Occasional spraying will result in many occasions where dose is
sublethal. Ideal circumstances for resistance development.


However, reminding ourselves of the perils of assumption-based
reasoning, let us hear what the experienced farmers over at
sci.agriculture has to say about that.


There are two arguments:

1) Apply full dose and kill 99.999% except the 0.001% that have a
resistance gene and next season you will have a 100% resistant
population. If (as is common) you have a pest with a very high
reproductive rate then you are stuffed in a year or two.

This is what happened for dimfop resistant blackgrass.
This might be typical of single gene resistance (not tolerance).

This will happen whether or not the gene is less efficient than the
'natural' gene.

2) Apply a reduced rate, kill 99% of the pest, leave 1% of which 1:1000
have a resistance gene. Hope the resistance gives less efficient pest,
outbred by 'natural' genes, leaving a final pest population still with
about 0.001% resistance. So no change.

Most field weeds are more tolerant of pesticides than their wild
relatives, but often not by much.

Pesticides acting on single genes are MUCH more likely to become
completely useless due to single point mutation.
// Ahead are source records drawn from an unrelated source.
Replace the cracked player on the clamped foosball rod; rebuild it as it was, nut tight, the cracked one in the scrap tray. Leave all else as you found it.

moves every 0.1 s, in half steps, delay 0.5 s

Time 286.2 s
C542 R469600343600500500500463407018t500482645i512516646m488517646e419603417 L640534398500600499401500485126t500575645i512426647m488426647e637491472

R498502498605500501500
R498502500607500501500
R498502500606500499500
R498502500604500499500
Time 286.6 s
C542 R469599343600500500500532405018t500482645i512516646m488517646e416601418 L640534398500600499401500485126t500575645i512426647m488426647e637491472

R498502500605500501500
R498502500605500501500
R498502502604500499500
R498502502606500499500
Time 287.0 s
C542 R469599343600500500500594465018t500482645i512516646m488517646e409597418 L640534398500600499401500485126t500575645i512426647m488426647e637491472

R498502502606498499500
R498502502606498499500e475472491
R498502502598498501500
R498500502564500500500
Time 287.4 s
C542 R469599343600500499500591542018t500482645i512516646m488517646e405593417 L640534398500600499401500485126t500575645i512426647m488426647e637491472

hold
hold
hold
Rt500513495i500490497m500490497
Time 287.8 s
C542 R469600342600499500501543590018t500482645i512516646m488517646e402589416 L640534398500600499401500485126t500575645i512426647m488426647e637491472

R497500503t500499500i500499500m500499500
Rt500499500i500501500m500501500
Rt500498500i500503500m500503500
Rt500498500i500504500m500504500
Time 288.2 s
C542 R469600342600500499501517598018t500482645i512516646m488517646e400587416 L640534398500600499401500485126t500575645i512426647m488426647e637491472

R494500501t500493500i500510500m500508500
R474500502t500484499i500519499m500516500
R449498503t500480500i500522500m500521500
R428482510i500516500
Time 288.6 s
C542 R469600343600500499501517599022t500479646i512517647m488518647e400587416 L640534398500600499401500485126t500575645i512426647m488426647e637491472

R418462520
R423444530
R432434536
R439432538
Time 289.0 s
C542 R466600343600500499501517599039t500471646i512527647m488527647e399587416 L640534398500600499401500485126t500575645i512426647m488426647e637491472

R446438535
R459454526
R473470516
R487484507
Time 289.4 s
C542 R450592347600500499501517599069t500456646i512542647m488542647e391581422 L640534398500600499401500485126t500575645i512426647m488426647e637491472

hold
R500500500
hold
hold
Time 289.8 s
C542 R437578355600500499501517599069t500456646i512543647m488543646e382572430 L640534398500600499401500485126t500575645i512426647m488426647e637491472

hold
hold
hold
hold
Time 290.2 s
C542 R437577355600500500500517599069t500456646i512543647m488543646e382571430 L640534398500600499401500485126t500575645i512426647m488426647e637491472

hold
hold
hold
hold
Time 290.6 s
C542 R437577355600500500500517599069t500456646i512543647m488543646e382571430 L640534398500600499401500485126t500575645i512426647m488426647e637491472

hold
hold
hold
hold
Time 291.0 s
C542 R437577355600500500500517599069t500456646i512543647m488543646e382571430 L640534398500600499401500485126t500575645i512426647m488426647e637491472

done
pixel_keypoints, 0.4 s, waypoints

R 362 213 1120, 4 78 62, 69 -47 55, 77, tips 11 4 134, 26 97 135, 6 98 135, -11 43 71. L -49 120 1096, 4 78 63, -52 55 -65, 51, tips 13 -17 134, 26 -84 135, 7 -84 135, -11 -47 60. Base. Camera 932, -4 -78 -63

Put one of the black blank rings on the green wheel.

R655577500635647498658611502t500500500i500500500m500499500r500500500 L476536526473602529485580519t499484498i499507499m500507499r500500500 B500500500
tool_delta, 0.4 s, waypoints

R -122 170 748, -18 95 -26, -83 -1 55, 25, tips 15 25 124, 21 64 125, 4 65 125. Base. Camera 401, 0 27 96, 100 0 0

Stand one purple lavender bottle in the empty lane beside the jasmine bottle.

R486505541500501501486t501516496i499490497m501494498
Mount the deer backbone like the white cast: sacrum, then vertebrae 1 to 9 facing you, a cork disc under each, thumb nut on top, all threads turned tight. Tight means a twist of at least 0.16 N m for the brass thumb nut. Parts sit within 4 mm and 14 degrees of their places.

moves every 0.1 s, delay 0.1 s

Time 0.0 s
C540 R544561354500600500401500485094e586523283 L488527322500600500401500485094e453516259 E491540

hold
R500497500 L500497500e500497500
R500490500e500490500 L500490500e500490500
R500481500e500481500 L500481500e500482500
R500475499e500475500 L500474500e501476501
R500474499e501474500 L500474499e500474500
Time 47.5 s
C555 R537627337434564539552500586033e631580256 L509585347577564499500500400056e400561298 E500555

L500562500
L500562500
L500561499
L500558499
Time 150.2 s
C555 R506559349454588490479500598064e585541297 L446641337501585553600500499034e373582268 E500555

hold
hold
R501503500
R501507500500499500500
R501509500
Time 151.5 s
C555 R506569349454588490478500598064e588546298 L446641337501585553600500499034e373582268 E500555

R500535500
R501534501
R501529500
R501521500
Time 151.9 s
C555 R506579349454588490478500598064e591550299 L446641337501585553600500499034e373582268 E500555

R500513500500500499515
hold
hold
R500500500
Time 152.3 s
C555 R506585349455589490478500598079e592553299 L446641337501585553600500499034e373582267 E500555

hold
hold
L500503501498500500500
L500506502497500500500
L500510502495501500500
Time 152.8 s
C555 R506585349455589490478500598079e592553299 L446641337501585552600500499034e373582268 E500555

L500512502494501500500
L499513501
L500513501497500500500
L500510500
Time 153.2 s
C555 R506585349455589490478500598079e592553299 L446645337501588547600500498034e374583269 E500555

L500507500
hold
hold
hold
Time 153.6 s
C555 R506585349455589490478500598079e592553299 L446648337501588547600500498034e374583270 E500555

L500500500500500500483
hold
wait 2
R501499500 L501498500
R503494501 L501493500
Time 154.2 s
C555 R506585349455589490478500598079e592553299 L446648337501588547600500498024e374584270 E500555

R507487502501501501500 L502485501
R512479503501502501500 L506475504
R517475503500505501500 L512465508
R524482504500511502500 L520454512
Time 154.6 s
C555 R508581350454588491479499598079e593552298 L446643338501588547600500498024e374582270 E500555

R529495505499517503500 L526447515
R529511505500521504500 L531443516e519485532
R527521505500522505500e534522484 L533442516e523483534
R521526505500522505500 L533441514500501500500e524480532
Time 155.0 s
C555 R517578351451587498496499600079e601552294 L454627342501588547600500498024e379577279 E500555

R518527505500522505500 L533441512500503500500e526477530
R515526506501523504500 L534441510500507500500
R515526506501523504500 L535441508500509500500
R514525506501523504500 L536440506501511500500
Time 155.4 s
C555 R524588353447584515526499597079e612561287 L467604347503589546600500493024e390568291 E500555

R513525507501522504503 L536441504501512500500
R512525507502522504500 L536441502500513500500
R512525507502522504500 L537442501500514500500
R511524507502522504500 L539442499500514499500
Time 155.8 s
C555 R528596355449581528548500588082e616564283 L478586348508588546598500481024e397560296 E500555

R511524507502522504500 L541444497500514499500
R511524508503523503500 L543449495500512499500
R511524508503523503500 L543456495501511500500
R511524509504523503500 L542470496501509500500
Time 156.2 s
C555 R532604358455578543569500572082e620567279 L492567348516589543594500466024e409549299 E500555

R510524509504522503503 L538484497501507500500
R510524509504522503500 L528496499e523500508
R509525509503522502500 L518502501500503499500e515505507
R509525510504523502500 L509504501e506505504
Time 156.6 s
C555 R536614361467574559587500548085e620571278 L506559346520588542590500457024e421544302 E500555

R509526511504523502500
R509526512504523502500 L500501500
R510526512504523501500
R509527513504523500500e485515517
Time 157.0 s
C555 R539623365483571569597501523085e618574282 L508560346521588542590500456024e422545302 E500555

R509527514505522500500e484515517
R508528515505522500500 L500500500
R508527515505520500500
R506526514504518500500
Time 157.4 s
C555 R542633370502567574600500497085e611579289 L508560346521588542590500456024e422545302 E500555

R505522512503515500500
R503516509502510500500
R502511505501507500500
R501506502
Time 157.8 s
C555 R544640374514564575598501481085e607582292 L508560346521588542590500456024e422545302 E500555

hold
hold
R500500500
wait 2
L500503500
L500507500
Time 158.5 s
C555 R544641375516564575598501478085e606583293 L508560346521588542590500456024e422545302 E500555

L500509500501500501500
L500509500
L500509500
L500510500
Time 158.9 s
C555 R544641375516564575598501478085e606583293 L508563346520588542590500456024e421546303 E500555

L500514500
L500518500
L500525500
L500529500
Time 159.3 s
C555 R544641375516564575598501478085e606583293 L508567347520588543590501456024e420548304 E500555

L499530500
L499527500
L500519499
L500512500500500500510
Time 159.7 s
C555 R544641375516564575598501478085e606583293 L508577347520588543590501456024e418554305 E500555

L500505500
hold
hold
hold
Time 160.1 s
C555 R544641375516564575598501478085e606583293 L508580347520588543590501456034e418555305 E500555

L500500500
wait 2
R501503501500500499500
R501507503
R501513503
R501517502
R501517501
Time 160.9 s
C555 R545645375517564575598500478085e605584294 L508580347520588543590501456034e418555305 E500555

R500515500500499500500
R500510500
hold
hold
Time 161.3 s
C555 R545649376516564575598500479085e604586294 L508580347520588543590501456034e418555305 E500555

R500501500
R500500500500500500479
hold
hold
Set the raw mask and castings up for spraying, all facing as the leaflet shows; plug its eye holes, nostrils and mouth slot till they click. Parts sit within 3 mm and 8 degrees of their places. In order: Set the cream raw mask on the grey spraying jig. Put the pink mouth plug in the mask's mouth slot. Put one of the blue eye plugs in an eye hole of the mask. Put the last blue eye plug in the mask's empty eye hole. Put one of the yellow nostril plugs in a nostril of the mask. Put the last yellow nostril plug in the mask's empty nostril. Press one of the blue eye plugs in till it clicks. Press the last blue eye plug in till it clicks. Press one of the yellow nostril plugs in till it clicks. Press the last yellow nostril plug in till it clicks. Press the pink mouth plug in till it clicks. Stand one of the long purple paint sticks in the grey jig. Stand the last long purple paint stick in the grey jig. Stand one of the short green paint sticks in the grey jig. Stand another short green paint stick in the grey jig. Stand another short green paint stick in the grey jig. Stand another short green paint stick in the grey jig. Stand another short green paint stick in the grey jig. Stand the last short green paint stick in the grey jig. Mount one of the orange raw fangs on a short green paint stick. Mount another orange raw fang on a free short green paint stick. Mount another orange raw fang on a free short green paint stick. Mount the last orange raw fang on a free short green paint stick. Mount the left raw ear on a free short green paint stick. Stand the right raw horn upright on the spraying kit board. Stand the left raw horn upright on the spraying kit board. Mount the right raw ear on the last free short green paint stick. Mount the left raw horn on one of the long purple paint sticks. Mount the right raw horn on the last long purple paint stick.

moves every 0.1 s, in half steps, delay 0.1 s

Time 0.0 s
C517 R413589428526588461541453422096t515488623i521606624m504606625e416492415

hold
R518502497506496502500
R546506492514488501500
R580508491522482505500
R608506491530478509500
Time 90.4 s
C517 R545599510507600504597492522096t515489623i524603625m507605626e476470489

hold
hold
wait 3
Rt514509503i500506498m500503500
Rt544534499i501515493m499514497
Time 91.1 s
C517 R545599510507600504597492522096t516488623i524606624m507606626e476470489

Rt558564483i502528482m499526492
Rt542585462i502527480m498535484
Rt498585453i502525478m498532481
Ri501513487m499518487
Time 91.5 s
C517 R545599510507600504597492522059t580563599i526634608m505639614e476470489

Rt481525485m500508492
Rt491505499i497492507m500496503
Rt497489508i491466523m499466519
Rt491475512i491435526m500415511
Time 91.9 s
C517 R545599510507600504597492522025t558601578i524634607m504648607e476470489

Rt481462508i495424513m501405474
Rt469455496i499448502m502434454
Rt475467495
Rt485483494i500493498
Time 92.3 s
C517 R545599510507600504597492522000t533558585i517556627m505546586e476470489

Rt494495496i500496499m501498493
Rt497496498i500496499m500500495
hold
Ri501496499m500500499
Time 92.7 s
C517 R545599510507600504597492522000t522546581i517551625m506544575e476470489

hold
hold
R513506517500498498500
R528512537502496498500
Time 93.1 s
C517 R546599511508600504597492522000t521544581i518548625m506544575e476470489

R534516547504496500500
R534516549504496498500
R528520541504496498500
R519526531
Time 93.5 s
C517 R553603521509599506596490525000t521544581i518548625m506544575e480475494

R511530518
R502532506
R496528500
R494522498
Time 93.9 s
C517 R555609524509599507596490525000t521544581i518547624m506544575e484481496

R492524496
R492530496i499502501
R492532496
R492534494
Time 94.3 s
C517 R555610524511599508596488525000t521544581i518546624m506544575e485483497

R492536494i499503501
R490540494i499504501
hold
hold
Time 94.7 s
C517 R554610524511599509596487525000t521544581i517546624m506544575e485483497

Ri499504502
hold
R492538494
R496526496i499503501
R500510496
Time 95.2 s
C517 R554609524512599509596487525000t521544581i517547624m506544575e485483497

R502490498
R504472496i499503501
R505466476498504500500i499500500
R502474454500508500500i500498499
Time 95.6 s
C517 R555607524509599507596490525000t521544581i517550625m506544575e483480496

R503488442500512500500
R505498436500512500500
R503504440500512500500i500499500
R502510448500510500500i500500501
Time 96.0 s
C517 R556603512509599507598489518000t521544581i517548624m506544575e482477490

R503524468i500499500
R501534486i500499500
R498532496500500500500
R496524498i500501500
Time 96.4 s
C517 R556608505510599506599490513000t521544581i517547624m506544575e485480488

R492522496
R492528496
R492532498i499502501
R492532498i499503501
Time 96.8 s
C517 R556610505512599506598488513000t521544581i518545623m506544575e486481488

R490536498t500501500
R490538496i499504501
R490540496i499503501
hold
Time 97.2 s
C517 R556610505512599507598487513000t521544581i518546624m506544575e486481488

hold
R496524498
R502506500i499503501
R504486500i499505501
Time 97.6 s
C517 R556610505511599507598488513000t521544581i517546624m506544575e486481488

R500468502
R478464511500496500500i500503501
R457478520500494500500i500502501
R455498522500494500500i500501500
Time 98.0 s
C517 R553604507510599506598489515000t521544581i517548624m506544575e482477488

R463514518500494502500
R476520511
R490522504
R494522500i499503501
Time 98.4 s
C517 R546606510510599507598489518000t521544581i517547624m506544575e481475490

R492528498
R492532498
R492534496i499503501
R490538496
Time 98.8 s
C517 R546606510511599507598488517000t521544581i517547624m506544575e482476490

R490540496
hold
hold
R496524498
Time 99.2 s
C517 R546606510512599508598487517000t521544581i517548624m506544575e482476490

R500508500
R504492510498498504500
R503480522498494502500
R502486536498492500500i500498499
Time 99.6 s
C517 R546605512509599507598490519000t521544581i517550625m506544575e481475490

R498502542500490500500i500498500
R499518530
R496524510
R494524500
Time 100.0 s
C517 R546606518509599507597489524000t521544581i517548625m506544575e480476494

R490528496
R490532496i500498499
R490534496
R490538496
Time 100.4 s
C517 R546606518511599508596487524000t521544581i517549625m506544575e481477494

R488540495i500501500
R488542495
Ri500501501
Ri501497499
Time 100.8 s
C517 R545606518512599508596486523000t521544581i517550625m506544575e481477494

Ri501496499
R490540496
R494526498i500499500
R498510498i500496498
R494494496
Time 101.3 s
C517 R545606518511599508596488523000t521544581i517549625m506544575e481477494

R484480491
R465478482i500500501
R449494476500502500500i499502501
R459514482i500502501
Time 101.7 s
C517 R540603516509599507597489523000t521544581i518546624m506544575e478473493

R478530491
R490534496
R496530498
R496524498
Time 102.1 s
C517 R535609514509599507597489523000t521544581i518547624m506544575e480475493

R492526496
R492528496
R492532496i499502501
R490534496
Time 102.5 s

Pesticides with multiple-point action are pretty unlikely to develop
resistance.

Obviously simultaneously using several pesticides with different action
mimics multiple-point resistance.

If a pesticide targets a key site, that is hard for the pest to alter
because it is critical (perhaps used in many subsystems or is very
basic), then tolerance rather than resistance seems to be the normal
mode of action (eg hormone weedkillers, IPU). I haven't seen it stated,
but I suspect the progeny are less competitive.

Certainly resistant blackgrass seems to be highly susceptible to mildew,
for example.


Bottom line though is that BT expressed is no more likely fo cause
resistance development problems than intemittent application of BT.